To make such life-span calculations, he says, it is essential to know how long a building is likely to remain on the scene. "We tend to think of our new buildings as monuments," he says, "presuming, based on the old European model, that they will be around for centuries. But the buildings we are designing today are not likely to be around nearly that long. Most of them will be functionally obsolete in 50 years. We need to take that fact to heart when designing them in the first place."
Making versatile buildings that are not overbuilt and that have interior walls that are simple to reconfigure, for example, can reduce a structure's impact when it comes time for the inevitable remodeling and updating, says Horvath. The more adaptable a building is, the longer it may be productive and the less environmentally costly it will be to retool. Additionally, over-designing and over-constructing a building wastes materials. Twice: once in their acquisition, and once in their disposal when the building is torn down.
Perhaps the hardest part of Horvath's job, he notes, is figuring out what will matter to the environment decades from now. Fifty years ago, few people worried about global warming or greenhouse gas emissions. Architects in the early 20th century could not have imagined that heating fuel would cost what it does today or that the byproducts of our energy use patterns would catalyze climate change. Surely there are environmental impacts that are obscure to us today but in half a century will be plain as day, Horvath says.

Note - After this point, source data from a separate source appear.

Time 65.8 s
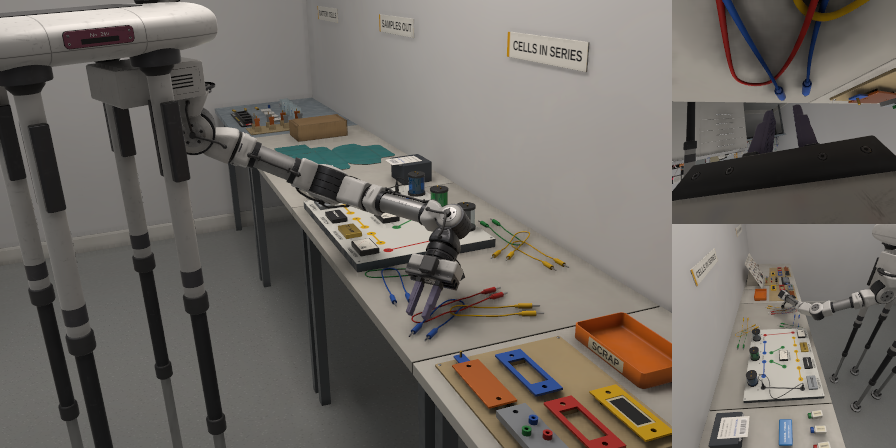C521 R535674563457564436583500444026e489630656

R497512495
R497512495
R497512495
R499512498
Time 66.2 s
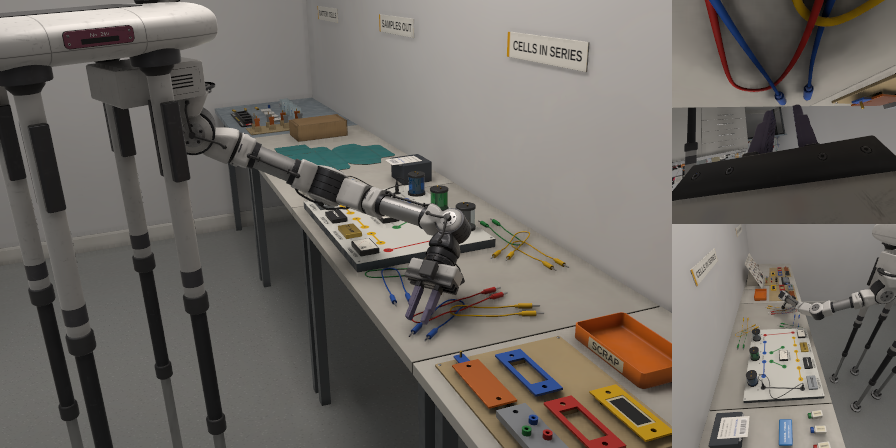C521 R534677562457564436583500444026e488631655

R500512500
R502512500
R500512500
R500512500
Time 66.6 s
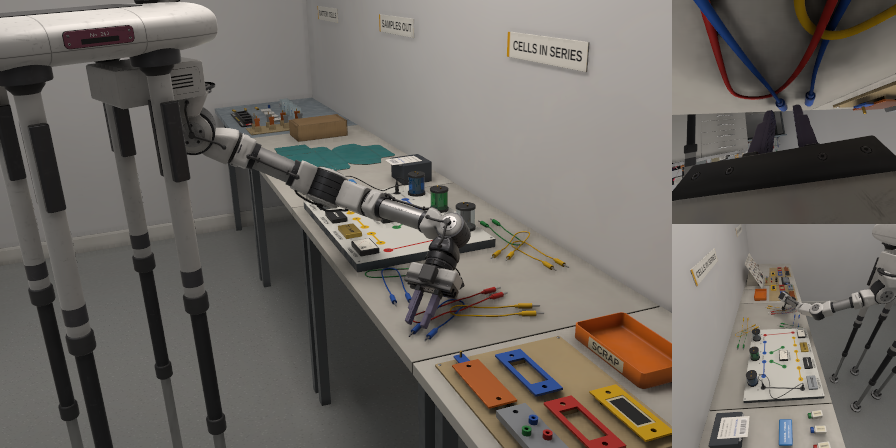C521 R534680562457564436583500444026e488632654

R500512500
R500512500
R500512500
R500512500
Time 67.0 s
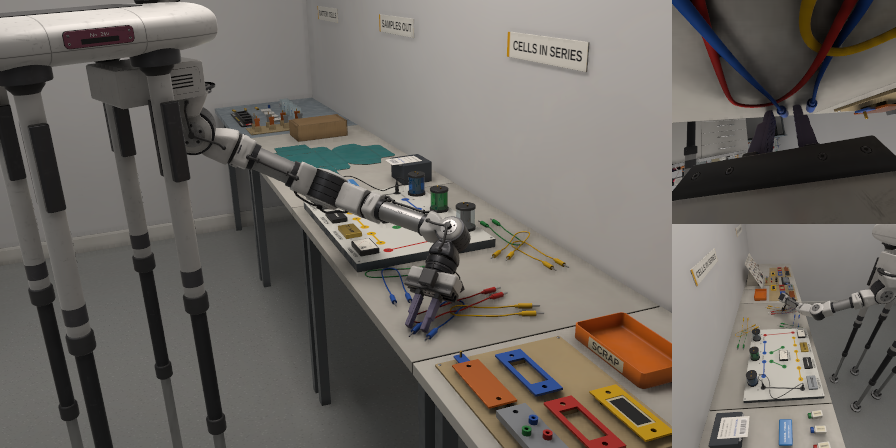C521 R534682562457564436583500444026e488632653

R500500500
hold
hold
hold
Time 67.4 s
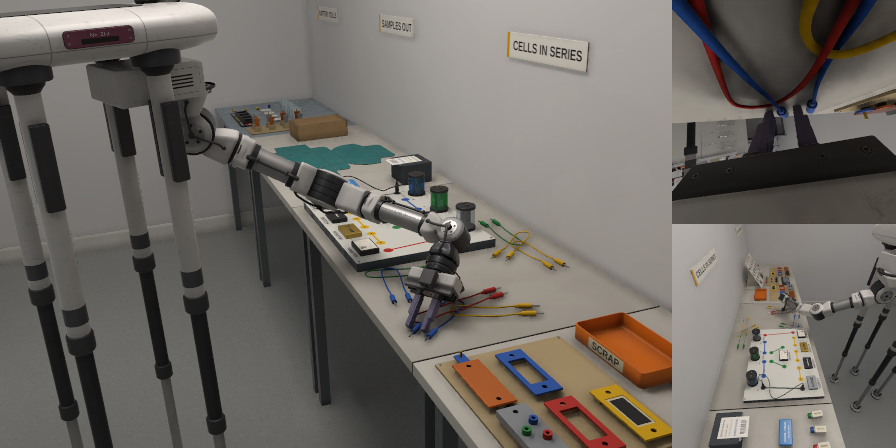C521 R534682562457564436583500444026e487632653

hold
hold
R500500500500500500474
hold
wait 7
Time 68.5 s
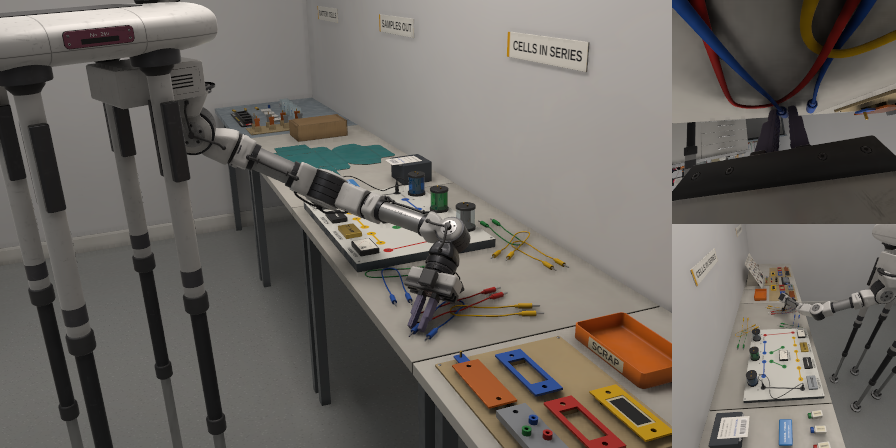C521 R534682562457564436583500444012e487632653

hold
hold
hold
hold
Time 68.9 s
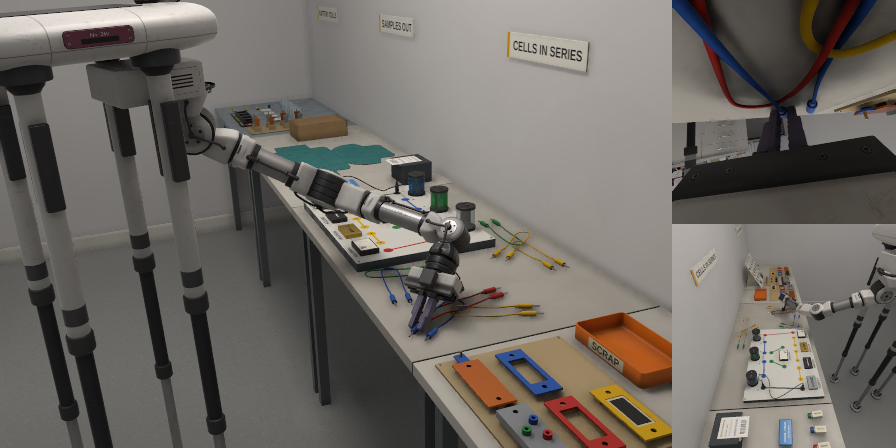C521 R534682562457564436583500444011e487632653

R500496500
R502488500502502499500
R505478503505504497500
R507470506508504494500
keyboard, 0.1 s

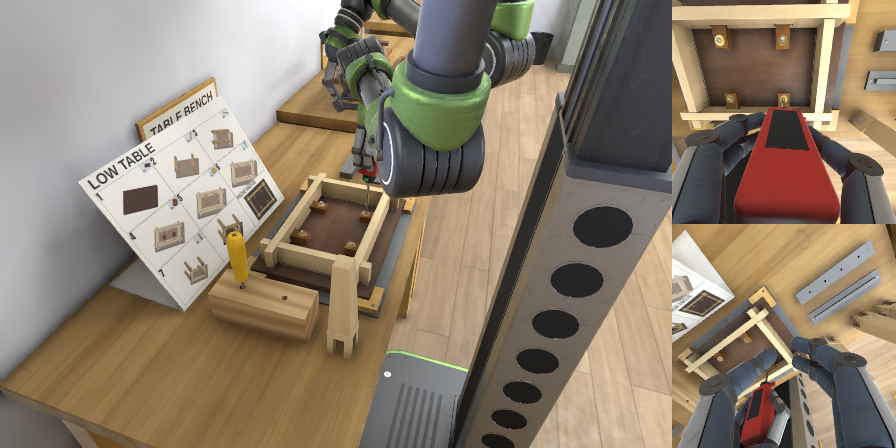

"In our lab," Horvath says, "we are trying to put together tools that will allow people to figure out what the comprehensive life-long footprint of a building, or pavement, or transportation will be. Until they can do that, we cannot expect people to make the best long-term decisions."
The tools to make the right decisions are one thing. The will to do the right thing, even when it may be more costly in the short-term, poses another kind of challenge. Iris Tommelein, another professor in Berkeley's Department of Civil and Environmental Engineering, says this willingness to change is really a cultural issue, not a technological one. And the specific culture in question, that of the world of design, construction, and project management, is her area of expertise.
Tommelein runs the Project Production Systems Lab (P2SL), which applies principles of "lean manufacturing" to one-of-a-kind projects. Lean manufacturing is an approach to production, developed over many decades by Toyota, that emphasizes value generation and the minimization of waste, both of materials and worker time.
"Reducing waste of all kinds shrinks a project's environmental footprint," says Tommelein, "even if the immediate incentive is really to save money and resources."
Many of the inefficiencies in building construction arise from the traditional relationships between owners, planners, designers, engineers, suppliers, regulatory agencies, and the dozens of different (sub)contractors on a job, according to Tommelein. Restructuring those relationships so that those in charge have strong incentives to get realistic project expectations, say, rather than just the lowest possible bids, is "very tricky business," she says.
"The whole system of blame assignment needs to be changed," says Tommelein. "We are trying to cultivate a culture that rewards realistic appraisals, cooperation, and truth telling."
One major factor is the current emphasis on individual projects at the expense of long-term relationships, Tommelein says. "We are trying to move from traditional transaction-oriented contracts toward relational contracting," she says. If a contractor's only aim is to win an individual contract, he may feel forced to underbid a project knowing full well that his overruns will be compensated when push comes to shove. But if forging a trusting, long-term relationship with the project owner is valued, then a realistic bid, even if it appears high, will eventually be rewarded.
Cooperation and coordination among sub-contractors minimizes the amount of reworking that needs to be done as well, says Tommelein. Rather than mapping a production schedule based on each sub-contractor trying to minimize his own exposure to liability, the lean approach stresses reality-based schedules that are reliable and keep the project flowing.
"We are very broad in our view of design and construction," says Tommelein. "We start with capital budgeting and making a business case for the owner early in the design process. We work with designers and engineers to design the facility and then with suppliers, manufacturers, fabricators, and contractors to build the facility. Throughout this process, we build in concern about lifecycle and sustainability issues."
By striving for what Toyota calls "mistake-proof design," an aspect of the Built-in Quality Initiative within P2SL, Tommelein notes that time and resources can be shaved off a job and safety performance improves. P2SL researchers design on-site operations, supervisory practices, and work with owners, designers, suppliers, fabricators, and regulatory agencies to systematically improve performance. A new building may have complex mechanical, electrical, and plumbing systems as well as wall partitions to be installed. If the parties responsible for this work coordinate their work through design and construction, the job overall can benefit significantly. "It is not uncommon," Tommelein says, "for contractors to save 20 or 30 percent of labor hours on a construction project by applying lean principles."
While Horvath aims to realistically appraise environmental impact and Tommelein strives to create an efficient process for project delivery, both researchers are trying to reduce waste by reevaluating the process from cradle to grave. "Iris (Tommelein) and I agree that without understanding the supply chain and all the steps that lead up to the making of a building, there is no understanding of the final building itself," says Horvath. "And unless you really understand a building and the processes of making it, there is no way to make it sustainable."